Microsofts Emissionen stiegen um 25 Prozent, angetrieben durch Datencenter-Ausbau
Microsofts Treibhausgasemissionen stiegen im letzten Jahr um etwa 25 Prozent, hauptsächlich aufgrund der Erweiterung seiner Datencenter-Infrastruktur. Das Technologieunternehmen strebt weiterhin an, bis 2030 CO2-negativ zu werden.

Microsoft verzeichnete einen deutlichen Anstieg seiner Treibhausgasemissionen um etwa 25 Prozent im vergangenen Jahr. Das Unternehmen führt diesen Anstieg hauptsächlich auf die Erweiterung seiner Datencenter-Infrastruktur zurück, die für die Unterstützung seiner Dienste, einschließlich KI, entscheidend ist.
Der Bericht hebt hervor, dass ein erheblicher Teil dieses Anstiegs auf Scope 2-Emissionen zurückzuführen ist, die mit dem für den Betrieb bezogenen Strom zusammenhängen. Obwohl Microsoft das Ziel verfolgt, 100 Prozent seines Stromverbrauchs mit CO2-freien Quellen zu decken, hat der rasche Ausbau von Datencentern den gesamten Energiebedarf erhöht.

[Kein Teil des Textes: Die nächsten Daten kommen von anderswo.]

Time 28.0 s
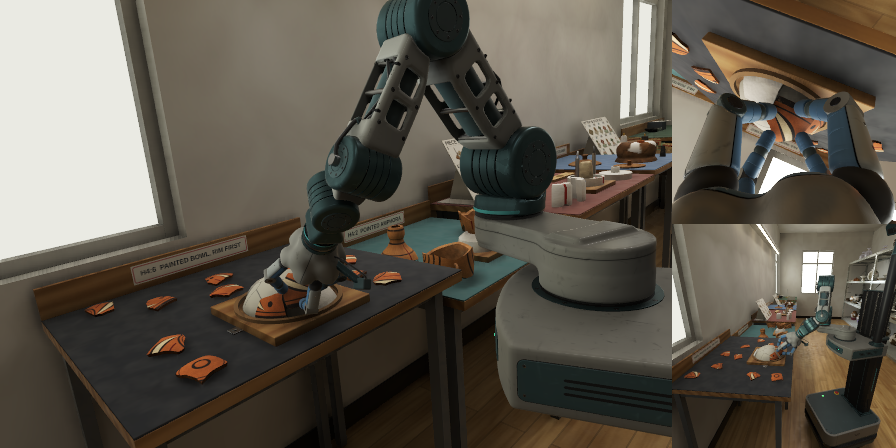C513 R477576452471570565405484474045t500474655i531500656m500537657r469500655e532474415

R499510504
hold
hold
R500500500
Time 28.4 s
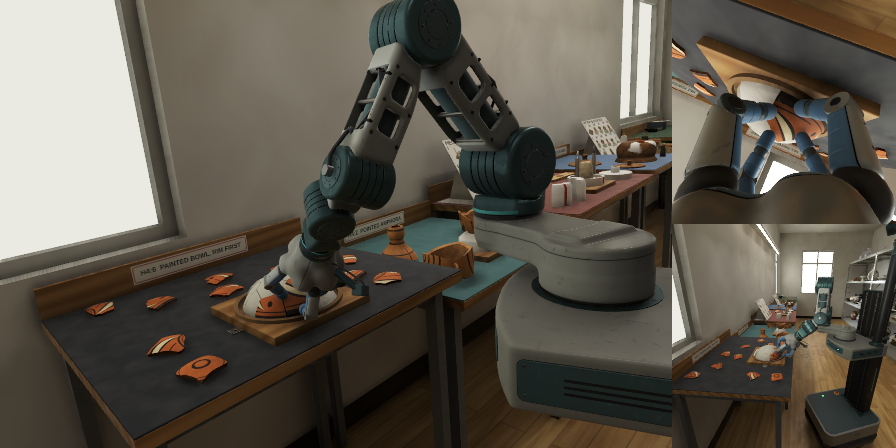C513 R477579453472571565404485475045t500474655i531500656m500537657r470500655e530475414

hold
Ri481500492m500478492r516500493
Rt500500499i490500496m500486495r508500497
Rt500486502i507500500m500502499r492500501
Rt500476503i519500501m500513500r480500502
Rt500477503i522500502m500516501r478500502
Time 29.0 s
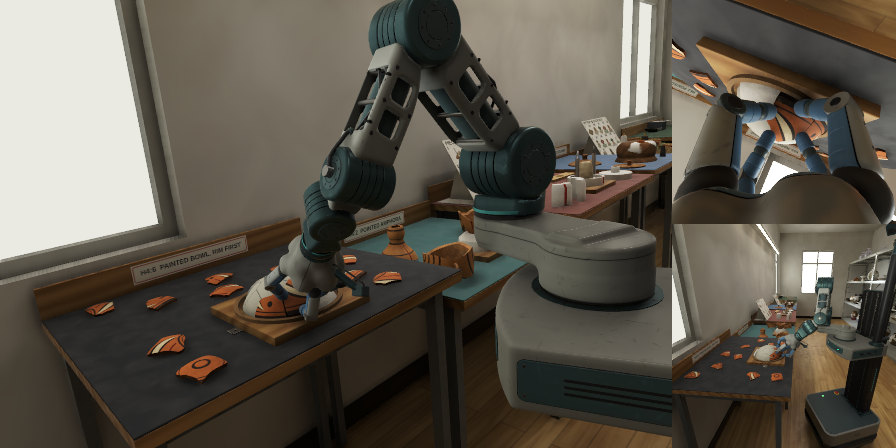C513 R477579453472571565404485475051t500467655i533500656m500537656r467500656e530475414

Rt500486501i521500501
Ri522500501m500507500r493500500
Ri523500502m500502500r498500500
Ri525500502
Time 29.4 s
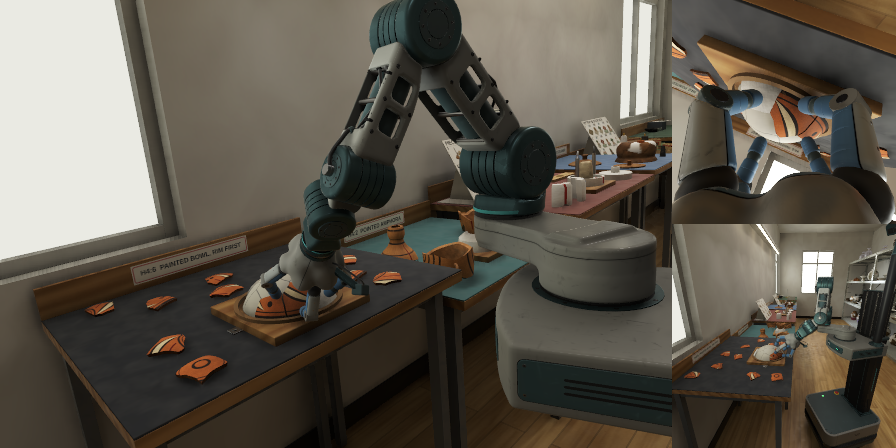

Dieser Trend deckt sich mit ähnlichen Berichten anderer großer Technologieunternehmen. Amazon meldete einen Anstieg seiner CO2-Emissionen um 16 Prozent, während Google einen Anstieg von 18 Prozent im letzten Jahr verzeichnete – die größte jährliche Steigerung für das Unternehmen. Diese Zahlen unterstreichen den wachsenden Energie-Fußabdruck von Datencentern.
Trotz des Emissionsanstiegs bekräftigte Microsoft sein langfristiges Ziel, bis 2030 CO2-negativ zu werden. Das Unternehmen gab außerdem bekannt, dass es den Kauf von „unbundled“ erneuerbaren Energiezertifikaten eingestellt hat, einer Praxis, die wegen ihres potenziell mangelnden direkten Umwelteinflusses kritisiert wird. Stattdessen konzentriert sich das Unternehmen auf Direktinvestitionen in neue Erzeugungskapazitäten für saubere Energie.